During the inspection during the week of February 28, 2005, the inspector reviewed the licensees exposure tracking system. The inspector determined that the level of exposure tracking detail, exposure report timeliness, and exposure report availability distribution were sufficient to support control of collective exposures. There were numerous SWPs, and most SWPs addressed one or more different and separate work activities. For the conduct of exposure significant maintenance work, the inspector noted evidence that licensee management was aware of the exposure status of the work and intervened when exposure trends increased beyond exposure estimates.

Job Site Inspections and ALARA Control (02.04.a.1)

The work activities identified earlier (i.e., steam generator eddy current testing, reactor head inspections, pulling of in-core instrumentation wires, reactor coolant pump replacement, and repair of alloy 600 indications) included several which presented the greatest radiological risk to workers and which were active during the inspection week of February 28, 2005. The inspector evaluated the licensees use of ALARA controls for these work activities by evaluating the licensees use of engineering controls to achieve dose reductions. The inspector found that procedures and controls were consistent with the licensees ALARA reviews, that the dose reduction benefits afforded by the shielding were evaluated, and that sufficient shielding of radiation sources was provided.

Source-Term Reduction and Control (02.05.b* and c*)

During the inspection week of January 31, 2005, the inspector determined that the licensee had developed an understanding of the plant source-term, including knowledge of input mechanisms to reduce the source term. This understanding was evidenced in their five-year ALARA plan. This plan included permanent shielding and permanent scaffolding in containment, the same in the auxiliary building, engineering modifications and changes in equipment lineups to reduce dose, changes to test methods, zinc injection, and reactor head replacement. The radiation protection group also worked closely with the chemistry group to assure that the shut down chemistry procedure provided for an appropriate clean-up of the reactor coolant during shutdown.

Based on the previous paragraph, the inspector assessed that the licensee had a source-term control strategy in place. Upon review of the five-year ALARA plan, the inspector concluded that specific sources had been identified by the licensee for exposure reduction actions and that priorities had been established by the licensee for implementation of these actions. The licensee indicated that permanent shielding had been installed in Unit 1's containment during the 2004 refueling outage and that permanent shielding was scheduled to be installed in Unit 2's containment during the upcoming 2005 refueling outage. Also, the ALARA plan showed that a dose-saving engineering modification would be implemented for Unit 2's upcoming 2005 refueling outage.
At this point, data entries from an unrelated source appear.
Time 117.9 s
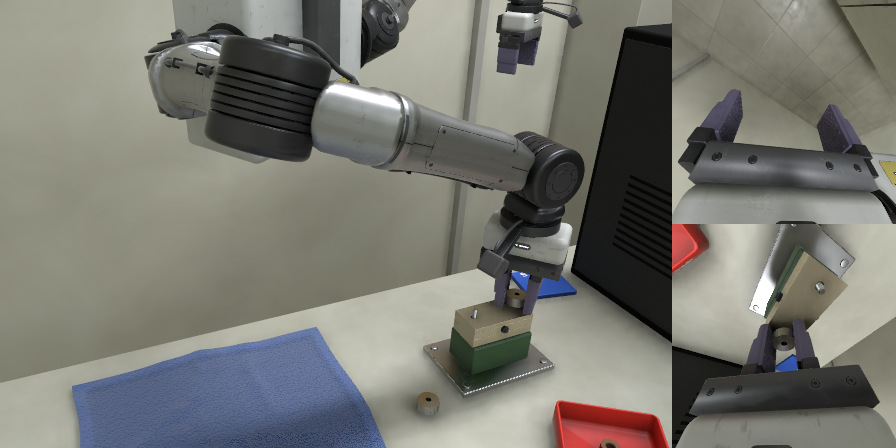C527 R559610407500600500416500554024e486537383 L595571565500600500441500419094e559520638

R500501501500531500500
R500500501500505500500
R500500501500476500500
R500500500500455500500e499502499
Radiation Worker Performance (02.06).

During the inspection week of February 28, 2005, the inspector observed radiation worker and RP technician performance during work activities being performed in radiation areas, airborne radioactivity areas, or high radiation areas. The inspector concentrated on work activities that presented the greatest radiological risk to workers which were identified earlier in this section of the report. The inspector determined that workers demonstrated the ALARA philosophy in practice (e.g., workers were familiar with the work activity scope and tools to be used and were utilizing ALARA low dose waiting areas). The inspector found that work activity controls were being complied within almost all instances. The inspector observed radiation worker performance and determined that the training/skill level was sufficient with respect to the radiological hazards and the work involved.
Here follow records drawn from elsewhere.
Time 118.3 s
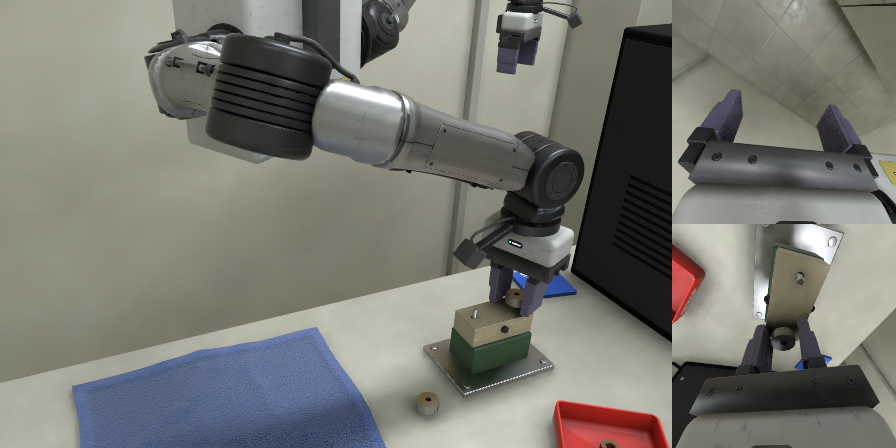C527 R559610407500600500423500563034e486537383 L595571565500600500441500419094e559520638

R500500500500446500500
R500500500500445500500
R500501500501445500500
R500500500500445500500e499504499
Related Activities On January 31, 2005, the inspector observed a training session for site supervision. The training session was titled as ALARA Is For Everyone. The inspector discussed preparations for the upcoming 2005 refueling outage for Unit 2 with the Radiological Engineering Supervisor and the Acting Radiation Protection Manager. The inspector reviewed the projected outage dose estimates (as of January 31, 2005) for the various outage activities and SWPs. Also, the inspector examined the reports by six ALARA high-impact teams (i.e., reactor path optimization, reactor coolant pumps, reactor head inspection, alloy 600/in-service inspection/nondestructive examination work, scaffolding work, and balance of plant). The inspector reviewed eleven SWP/ALARA packages for the upcoming outage work. The inspector reviewed the ALARA and Chemistry Scripts for the 2005 Unit 2 refueling outage and discussed the shutdown chemistry sequence to be used with a cognizant plant chemist.

The inspector performed a selective examination of documents (as listed in the List of Documents Reviewed section) for regulatory compliance and for adequacy of control of radiation exposure.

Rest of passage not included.